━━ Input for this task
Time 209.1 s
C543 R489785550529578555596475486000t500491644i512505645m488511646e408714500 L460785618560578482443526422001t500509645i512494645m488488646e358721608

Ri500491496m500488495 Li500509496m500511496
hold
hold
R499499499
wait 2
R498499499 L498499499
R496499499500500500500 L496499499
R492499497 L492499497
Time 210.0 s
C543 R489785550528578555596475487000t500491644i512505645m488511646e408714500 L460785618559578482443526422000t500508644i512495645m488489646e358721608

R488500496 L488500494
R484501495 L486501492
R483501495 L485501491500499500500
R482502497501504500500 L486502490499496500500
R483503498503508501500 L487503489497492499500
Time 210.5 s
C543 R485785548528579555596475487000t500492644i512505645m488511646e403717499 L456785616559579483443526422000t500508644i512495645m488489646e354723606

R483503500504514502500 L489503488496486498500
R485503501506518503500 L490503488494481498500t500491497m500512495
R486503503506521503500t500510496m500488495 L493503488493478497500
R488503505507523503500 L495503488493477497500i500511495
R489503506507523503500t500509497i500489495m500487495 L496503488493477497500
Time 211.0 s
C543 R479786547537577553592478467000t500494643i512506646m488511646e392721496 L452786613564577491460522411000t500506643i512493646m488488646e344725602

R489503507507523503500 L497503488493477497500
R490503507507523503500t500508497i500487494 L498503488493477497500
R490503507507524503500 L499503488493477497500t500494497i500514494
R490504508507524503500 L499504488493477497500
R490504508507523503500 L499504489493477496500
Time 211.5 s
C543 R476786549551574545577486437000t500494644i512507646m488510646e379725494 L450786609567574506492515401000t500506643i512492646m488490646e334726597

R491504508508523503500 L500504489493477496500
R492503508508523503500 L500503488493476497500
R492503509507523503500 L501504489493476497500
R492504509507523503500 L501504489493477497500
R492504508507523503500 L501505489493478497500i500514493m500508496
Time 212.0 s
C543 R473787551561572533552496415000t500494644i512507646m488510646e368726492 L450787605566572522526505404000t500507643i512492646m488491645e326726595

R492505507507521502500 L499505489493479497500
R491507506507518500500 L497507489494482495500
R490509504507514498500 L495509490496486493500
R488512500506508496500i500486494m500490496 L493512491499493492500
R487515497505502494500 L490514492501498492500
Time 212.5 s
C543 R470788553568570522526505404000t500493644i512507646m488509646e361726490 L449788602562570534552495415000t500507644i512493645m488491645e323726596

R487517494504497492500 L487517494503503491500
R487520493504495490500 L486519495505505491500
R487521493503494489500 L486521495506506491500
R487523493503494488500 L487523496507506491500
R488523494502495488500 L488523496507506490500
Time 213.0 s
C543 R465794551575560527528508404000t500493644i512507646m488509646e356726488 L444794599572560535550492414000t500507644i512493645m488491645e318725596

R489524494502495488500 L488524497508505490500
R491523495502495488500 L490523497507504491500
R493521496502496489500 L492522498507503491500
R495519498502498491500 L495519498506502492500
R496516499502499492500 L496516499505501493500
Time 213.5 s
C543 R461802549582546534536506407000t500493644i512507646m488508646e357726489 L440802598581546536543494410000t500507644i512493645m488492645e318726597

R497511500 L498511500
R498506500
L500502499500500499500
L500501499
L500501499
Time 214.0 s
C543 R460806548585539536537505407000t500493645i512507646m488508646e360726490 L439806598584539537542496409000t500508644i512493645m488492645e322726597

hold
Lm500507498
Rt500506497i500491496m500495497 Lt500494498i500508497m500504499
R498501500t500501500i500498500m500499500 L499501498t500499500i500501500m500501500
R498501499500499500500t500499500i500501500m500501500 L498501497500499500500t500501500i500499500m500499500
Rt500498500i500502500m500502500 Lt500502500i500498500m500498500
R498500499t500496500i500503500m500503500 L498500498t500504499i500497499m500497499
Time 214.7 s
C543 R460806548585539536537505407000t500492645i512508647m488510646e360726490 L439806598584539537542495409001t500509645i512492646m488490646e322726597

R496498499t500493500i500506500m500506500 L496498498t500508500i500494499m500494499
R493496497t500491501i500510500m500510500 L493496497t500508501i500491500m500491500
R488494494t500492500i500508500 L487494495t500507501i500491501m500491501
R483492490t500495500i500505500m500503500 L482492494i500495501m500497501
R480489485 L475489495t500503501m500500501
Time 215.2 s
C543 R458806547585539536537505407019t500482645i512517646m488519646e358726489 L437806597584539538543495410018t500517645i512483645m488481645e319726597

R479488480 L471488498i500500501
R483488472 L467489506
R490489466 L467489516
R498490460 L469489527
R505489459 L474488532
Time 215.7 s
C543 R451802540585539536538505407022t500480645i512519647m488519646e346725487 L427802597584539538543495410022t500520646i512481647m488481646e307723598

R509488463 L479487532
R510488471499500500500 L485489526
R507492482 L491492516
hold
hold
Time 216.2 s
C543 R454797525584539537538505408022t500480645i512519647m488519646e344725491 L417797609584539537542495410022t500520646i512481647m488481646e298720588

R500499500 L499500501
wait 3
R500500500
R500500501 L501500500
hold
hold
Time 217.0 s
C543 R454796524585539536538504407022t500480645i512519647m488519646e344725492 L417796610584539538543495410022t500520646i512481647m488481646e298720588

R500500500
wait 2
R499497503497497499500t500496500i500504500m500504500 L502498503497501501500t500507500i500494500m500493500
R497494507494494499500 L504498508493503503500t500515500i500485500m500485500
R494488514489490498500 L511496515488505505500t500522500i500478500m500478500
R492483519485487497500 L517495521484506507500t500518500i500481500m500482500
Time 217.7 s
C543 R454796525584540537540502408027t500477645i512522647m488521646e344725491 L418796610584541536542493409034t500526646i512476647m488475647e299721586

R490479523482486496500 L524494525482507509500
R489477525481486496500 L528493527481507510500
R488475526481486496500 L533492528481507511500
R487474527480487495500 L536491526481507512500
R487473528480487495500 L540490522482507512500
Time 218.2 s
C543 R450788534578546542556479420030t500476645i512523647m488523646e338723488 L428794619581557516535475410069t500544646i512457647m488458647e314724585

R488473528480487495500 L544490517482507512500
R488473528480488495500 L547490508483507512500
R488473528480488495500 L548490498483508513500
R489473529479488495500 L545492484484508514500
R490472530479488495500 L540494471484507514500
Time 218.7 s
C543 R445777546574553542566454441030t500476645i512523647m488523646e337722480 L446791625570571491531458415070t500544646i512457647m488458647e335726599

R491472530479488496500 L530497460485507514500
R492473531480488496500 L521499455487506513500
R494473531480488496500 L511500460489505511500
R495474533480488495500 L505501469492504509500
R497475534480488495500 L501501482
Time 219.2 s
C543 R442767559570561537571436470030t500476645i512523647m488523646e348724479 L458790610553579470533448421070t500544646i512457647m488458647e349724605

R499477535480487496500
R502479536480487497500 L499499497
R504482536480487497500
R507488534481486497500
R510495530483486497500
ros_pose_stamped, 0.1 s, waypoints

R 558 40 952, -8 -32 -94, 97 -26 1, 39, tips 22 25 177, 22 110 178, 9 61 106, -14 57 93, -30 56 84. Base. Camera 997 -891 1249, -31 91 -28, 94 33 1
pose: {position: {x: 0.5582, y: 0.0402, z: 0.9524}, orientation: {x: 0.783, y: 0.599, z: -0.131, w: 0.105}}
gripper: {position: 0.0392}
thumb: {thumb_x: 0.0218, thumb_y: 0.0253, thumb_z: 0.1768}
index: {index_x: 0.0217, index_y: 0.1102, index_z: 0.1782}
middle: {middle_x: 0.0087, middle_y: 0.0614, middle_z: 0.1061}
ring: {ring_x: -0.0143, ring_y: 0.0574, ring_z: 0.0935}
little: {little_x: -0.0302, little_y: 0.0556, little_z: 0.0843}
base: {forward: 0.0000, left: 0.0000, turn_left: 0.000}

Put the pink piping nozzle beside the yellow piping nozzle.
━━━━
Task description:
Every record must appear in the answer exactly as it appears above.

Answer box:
Time 209.1 s
C543 R489785550529578555596475486000t500491644i512505645m488511646e408714500 L460785618560578482443526422001t500509645i512494645m488488646e358721608

Ri500491496m500488495 Li500509496m500511496
hold
hold
R499499499
wait 2
R498499499 L498499499
R496499499500500500500 L496499499
R492499497 L492499497
Time 210.0 s
C543 R489785550528578555596475487000t500491644i512505645m488511646e408714500 L460785618559578482443526422000t500508644i512495645m488489646e358721608

R488500496 L488500494
R484501495 L486501492
R483501495 L485501491500499500500
R482502497501504500500 L486502490499496500500
R483503498503508501500 L487503489497492499500
Time 210.5 s
C543 R485785548528579555596475487000t500492644i512505645m488511646e403717499 L456785616559579483443526422000t500508644i512495645m488489646e354723606

R483503500504514502500 L489503488496486498500
R485503501506518503500 L490503488494481498500t500491497m500512495
R486503503506521503500t500510496m500488495 L493503488493478497500
R488503505507523503500 L495503488493477497500i500511495
R489503506507523503500t500509497i500489495m500487495 L496503488493477497500
Time 211.0 s
C543 R479786547537577553592478467000t500494643i512506646m488511646e392721496 L452786613564577491460522411000t500506643i512493646m488488646e344725602

R489503507507523503500 L497503488493477497500
R490503507507523503500t500508497i500487494 L498503488493477497500
R490503507507524503500 L499503488493477497500t500494497i500514494
R490504508507524503500 L499504488493477497500
R490504508507523503500 L499504489493477496500
Time 211.5 s
C543 R476786549551574545577486437000t500494644i512507646m488510646e379725494 L450786609567574506492515401000t500506643i512492646m488490646e334726597

R491504508508523503500 L500504489493477496500
R492503508508523503500 L500503488493476497500
R492503509507523503500 L501504489493476497500
R492504509507523503500 L501504489493477497500
R492504508507523503500 L501505489493478497500i500514493m500508496
Time 212.0 s
C543 R473787551561572533552496415000t500494644i512507646m488510646e368726492 L450787605566572522526505404000t500507643i512492646m488491645e326726595

R492505507507521502500 L499505489493479497500
R491507506507518500500 L497507489494482495500
R490509504507514498500 L495509490496486493500
R488512500506508496500i500486494m500490496 L493512491499493492500
R487515497505502494500 L490514492501498492500
Time 212.5 s
C543 R470788553568570522526505404000t500493644i512507646m488509646e361726490 L449788602562570534552495415000t500507644i512493645m488491645e323726596

R487517494504497492500 L487517494503503491500
R487520493504495490500 L486519495505505491500
R487521493503494489500 L486521495506506491500
R487523493503494488500 L487523496507506491500
R488523494502495488500 L488523496507506490500
Time 213.0 s
C543 R465794551575560527528508404000t500493644i512507646m488509646e356726488 L444794599572560535550492414000t500507644i512493645m488491645e318725596

R489524494502495488500 L488524497508505490500
R491523495502495488500 L490523497507504491500
R493521496502496489500 L492522498507503491500
R495519498502498491500 L495519498506502492500
R496516499502499492500 L496516499505501493500
Time 213.5 s
C543 R461802549582546534536506407000t500493644i512507646m488508646e357726489 L440802598581546536543494410000t500507644i512493645m488492645e318726597

R497511500 L498511500
R498506500
L500502499500500499500
L500501499
L500501499
Time 214.0 s
C543 R460806548585539536537505407000t500493645i512507646m488508646e360726490 L439806598584539537542496409000t500508644i512493645m488492645e322726597

hold
Lm500507498
Rt500506497i500491496m500495497 Lt500494498i500508497m500504499
R498501500t500501500i500498500m500499500 L499501498t500499500i500501500m500501500
R498501499500499500500t500499500i500501500m500501500 L498501497500499500500t500501500i500499500m500499500
Rt500498500i500502500m500502500 Lt500502500i500498500m500498500
R498500499t500496500i500503500m500503500 L498500498t500504499i500497499m500497499
Time 214.7 s
C543 R460806548585539536537505407000t500492645i512508647m488510646e360726490 L439806598584539537542495409001t500509645i512492646m488490646e322726597

R496498499t500493500i500506500m500506500 L496498498t500508500i500494499m500494499
R493496497t500491501i500510500m500510500 L493496497t500508501i500491500m500491500
R488494494t500492500i500508500 L487494495t500507501i500491501m500491501
R483492490t500495500i500505500m500503500 L482492494i500495501m500497501
R480489485 L475489495t500503501m500500501
Time 215.2 s
C543 R458806547585539536537505407019t500482645i512517646m488519646e358726489 L437806597584539538543495410018t500517645i512483645m488481645e319726597

R479488480 L471488498i500500501
R483488472 L467489506
R490489466 L467489516
R498490460 L469489527
R505489459 L474488532
Time 215.7 s
C543 R451802540585539536538505407022t500480645i512519647m488519646e346725487 L427802597584539538543495410022t500520646i512481647m488481646e307723598

R509488463 L479487532
R510488471499500500500 L485489526
R507492482 L491492516
hold
hold
Time 216.2 s
C543 R454797525584539537538505408022t500480645i512519647m488519646e344725491 L417797609584539537542495410022t500520646i512481647m488481646e298720588

R500499500 L499500501
wait 3
R500500500
R500500501 L501500500
hold
hold
Time 217.0 s
C543 R454796524585539536538504407022t500480645i512519647m488519646e344725492 L417796610584539538543495410022t500520646i512481647m488481646e298720588

R500500500
wait 2
R499497503497497499500t500496500i500504500m500504500 L502498503497501501500t500507500i500494500m500493500
R497494507494494499500 L504498508493503503500t500515500i500485500m500485500
R494488514489490498500 L511496515488505505500t500522500i500478500m500478500
R492483519485487497500 L517495521484506507500t500518500i500481500m500482500
Time 217.7 s
C543 R454796525584540537540502408027t500477645i512522647m488521646e344725491 L418796610584541536542493409034t500526646i512476647m488475647e299721586

R490479523482486496500 L524494525482507509500
R489477525481486496500 L528493527481507510500
R488475526481486496500 L533492528481507511500
R487474527480487495500 L536491526481507512500
R487473528480487495500 L540490522482507512500
Time 218.2 s
C543 R450788534578546542556479420030t500476645i512523647m488523646e338723488 L428794619581557516535475410069t500544646i512457647m488458647e314724585

R488473528480487495500 L544490517482507512500
R488473528480488495500 L547490508483507512500
R488473528480488495500 L548490498483508513500
R489473529479488495500 L545492484484508514500
R490472530479488495500 L540494471484507514500
Time 218.7 s
C543 R445777546574553542566454441030t500476645i512523647m488523646e337722480 L446791625570571491531458415070t500544646i512457647m488458647e335726599

R491472530479488496500 L530497460485507514500
R492473531480488496500 L521499455487506513500
R494473531480488496500 L511500460489505511500
R495474533480488495500 L505501469492504509500
R497475534480488495500 L501501482
Time 219.2 s
C543 R442767559570561537571436470030t500476645i512523647m488523646e348724479 L458790610553579470533448421070t500544646i512457647m488458647e349724605

R499477535480487496500
R502479536480487497500 L499499497
R504482536480487497500
R507488534481486497500
R510495530483486497500
ros_pose_stamped, 0.1 s, waypoints

R 558 40 952, -8 -32 -94, 97 -26 1, 39, tips 22 25 177, 22 110 178, 9 61 106, -14 57 93, -30 56 84. Base. Camera 997 -891 1249, -31 91 -28, 94 33 1
pose: {position: {x: 0.5582, y: 0.0402, z: 0.9524}, orientation: {x: 0.783, y: 0.599, z: -0.131, w: 0.105}}
gripper: {position: 0.0392}
thumb: {thumb_x: 0.0218, thumb_y: 0.0253, thumb_z: 0.1768}
index: {index_x: 0.0217, index_y: 0.1102, index_z: 0.1782}
middle: {middle_x: 0.0087, middle_y: 0.0614, middle_z: 0.1061}
ring: {ring_x: -0.0143, ring_y: 0.0574, ring_z: 0.0935}
little: {little_x: -0.0302, little_y: 0.0556, little_z: 0.0843}
base: {forward: 0.0000, left: 0.0000, turn_left: 0.000}

Put the pink piping nozzle beside the yellow piping nozzle.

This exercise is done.